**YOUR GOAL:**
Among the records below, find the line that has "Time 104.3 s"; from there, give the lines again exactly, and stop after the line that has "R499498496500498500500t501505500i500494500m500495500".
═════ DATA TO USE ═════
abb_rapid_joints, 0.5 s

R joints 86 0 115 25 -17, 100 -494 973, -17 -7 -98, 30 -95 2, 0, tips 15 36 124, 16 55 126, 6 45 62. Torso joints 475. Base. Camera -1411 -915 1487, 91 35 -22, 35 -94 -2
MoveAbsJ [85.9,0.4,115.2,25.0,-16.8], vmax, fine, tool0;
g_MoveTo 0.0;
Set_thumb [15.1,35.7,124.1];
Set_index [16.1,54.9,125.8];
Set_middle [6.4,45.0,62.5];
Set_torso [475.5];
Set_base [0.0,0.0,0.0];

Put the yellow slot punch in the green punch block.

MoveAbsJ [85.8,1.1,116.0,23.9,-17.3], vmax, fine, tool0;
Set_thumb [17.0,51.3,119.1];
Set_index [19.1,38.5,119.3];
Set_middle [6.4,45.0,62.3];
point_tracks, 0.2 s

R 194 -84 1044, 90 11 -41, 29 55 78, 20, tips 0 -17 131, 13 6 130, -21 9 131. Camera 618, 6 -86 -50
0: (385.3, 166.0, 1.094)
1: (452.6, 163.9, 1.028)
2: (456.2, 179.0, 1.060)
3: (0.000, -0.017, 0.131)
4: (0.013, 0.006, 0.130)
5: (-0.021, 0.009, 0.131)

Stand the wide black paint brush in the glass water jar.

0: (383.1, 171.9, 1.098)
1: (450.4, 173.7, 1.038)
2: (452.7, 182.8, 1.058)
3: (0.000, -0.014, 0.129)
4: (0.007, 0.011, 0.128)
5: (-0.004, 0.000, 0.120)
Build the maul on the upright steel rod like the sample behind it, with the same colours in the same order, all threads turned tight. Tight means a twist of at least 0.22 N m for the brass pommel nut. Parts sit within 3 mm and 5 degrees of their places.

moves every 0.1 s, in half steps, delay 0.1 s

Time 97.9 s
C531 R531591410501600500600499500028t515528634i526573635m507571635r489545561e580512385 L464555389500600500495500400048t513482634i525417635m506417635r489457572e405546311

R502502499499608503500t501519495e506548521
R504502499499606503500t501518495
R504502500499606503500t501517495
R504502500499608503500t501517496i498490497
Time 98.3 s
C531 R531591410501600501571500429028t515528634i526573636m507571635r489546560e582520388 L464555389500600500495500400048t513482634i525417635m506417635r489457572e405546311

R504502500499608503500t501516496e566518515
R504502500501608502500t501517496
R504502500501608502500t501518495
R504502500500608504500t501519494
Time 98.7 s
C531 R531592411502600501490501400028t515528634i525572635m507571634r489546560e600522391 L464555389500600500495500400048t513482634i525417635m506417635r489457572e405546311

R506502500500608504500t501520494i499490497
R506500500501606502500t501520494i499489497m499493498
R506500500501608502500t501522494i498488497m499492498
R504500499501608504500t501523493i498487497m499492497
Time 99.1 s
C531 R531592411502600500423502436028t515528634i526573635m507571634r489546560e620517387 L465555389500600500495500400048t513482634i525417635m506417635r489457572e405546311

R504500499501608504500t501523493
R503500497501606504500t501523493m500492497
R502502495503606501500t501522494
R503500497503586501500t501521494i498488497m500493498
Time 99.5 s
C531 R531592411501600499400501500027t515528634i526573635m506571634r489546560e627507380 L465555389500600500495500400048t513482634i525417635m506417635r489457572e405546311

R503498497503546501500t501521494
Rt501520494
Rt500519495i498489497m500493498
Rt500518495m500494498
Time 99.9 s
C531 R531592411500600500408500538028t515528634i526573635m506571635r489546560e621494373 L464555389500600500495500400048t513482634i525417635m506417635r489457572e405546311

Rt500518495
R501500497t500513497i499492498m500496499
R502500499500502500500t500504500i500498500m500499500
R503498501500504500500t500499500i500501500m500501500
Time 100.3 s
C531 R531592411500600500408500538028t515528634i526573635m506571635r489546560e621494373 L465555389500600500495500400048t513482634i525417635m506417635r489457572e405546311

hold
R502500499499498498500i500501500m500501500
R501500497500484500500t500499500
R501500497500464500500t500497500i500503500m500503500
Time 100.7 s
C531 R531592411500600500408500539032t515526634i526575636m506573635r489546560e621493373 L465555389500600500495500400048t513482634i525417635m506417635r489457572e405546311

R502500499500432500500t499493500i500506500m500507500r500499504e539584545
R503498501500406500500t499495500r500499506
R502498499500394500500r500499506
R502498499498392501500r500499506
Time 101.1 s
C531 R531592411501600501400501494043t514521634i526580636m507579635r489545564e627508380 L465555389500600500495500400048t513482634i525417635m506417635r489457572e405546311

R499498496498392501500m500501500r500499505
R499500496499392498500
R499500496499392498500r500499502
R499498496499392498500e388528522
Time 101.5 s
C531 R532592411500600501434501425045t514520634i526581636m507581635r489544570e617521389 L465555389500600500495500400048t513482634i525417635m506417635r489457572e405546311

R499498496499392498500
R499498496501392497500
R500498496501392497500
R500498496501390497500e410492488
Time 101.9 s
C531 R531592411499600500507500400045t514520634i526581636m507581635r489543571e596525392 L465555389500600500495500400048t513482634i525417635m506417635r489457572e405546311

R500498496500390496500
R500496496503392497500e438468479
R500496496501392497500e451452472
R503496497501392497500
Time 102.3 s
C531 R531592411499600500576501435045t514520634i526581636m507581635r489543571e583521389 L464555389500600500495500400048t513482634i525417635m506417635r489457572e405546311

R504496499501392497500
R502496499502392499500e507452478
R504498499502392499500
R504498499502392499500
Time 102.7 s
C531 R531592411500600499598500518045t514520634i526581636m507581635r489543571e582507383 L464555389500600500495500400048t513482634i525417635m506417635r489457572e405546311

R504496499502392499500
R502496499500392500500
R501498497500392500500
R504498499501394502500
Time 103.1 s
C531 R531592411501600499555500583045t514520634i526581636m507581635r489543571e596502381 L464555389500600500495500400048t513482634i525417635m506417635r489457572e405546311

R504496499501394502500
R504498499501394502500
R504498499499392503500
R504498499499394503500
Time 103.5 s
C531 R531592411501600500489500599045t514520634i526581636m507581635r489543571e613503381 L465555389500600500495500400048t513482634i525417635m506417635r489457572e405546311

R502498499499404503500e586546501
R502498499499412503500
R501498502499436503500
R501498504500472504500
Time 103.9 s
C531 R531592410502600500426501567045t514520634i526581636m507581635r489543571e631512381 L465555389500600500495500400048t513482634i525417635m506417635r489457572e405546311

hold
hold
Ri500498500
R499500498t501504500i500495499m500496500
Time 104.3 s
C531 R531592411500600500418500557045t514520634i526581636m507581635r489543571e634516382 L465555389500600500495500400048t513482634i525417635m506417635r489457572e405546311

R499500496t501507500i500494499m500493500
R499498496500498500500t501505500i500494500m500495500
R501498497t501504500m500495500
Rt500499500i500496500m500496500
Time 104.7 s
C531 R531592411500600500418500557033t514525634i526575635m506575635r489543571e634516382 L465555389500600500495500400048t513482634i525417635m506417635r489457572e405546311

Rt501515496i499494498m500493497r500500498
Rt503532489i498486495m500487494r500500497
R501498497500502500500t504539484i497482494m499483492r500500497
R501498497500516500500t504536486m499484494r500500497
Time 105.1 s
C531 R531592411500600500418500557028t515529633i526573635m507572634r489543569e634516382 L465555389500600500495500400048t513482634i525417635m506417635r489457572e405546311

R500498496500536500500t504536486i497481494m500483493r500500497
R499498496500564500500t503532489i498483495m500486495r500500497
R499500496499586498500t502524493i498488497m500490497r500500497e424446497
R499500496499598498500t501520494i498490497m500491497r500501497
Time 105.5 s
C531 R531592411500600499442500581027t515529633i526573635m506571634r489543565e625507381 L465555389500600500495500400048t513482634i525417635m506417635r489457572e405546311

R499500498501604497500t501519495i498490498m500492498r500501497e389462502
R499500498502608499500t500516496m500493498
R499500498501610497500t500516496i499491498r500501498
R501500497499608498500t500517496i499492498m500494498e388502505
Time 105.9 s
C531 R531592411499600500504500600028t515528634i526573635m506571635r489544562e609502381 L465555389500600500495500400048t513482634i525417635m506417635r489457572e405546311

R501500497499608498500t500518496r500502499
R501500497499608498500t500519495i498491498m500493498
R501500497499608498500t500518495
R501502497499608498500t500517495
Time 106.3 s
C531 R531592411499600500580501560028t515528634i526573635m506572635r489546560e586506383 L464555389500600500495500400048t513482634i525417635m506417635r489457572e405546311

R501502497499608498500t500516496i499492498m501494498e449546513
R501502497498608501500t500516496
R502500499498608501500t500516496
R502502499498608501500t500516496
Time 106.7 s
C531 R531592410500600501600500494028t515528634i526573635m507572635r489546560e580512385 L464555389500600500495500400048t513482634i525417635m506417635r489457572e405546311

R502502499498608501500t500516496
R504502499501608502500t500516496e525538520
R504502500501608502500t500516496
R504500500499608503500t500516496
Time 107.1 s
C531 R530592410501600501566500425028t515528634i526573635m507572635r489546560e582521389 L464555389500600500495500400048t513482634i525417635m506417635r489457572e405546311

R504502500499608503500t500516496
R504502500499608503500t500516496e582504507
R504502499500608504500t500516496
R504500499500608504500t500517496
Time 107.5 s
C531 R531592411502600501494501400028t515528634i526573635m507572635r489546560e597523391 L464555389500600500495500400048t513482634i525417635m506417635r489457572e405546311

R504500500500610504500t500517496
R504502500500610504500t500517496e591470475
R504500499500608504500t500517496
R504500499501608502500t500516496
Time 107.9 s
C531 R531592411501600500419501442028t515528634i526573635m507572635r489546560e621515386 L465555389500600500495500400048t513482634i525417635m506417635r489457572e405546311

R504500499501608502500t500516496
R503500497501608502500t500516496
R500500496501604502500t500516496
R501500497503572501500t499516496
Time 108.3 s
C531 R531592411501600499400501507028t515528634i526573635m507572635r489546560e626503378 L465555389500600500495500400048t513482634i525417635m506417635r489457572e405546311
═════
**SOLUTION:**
Time 104.3 s
C531 R531592411500600500418500557045t514520634i526581636m507581635r489543571e634516382 L465555389500600500495500400048t513482634i525417635m506417635r489457572e405546311

R499500496t501507500i500494499m500493500
R499498496500498500500t501505500i500494500m500495500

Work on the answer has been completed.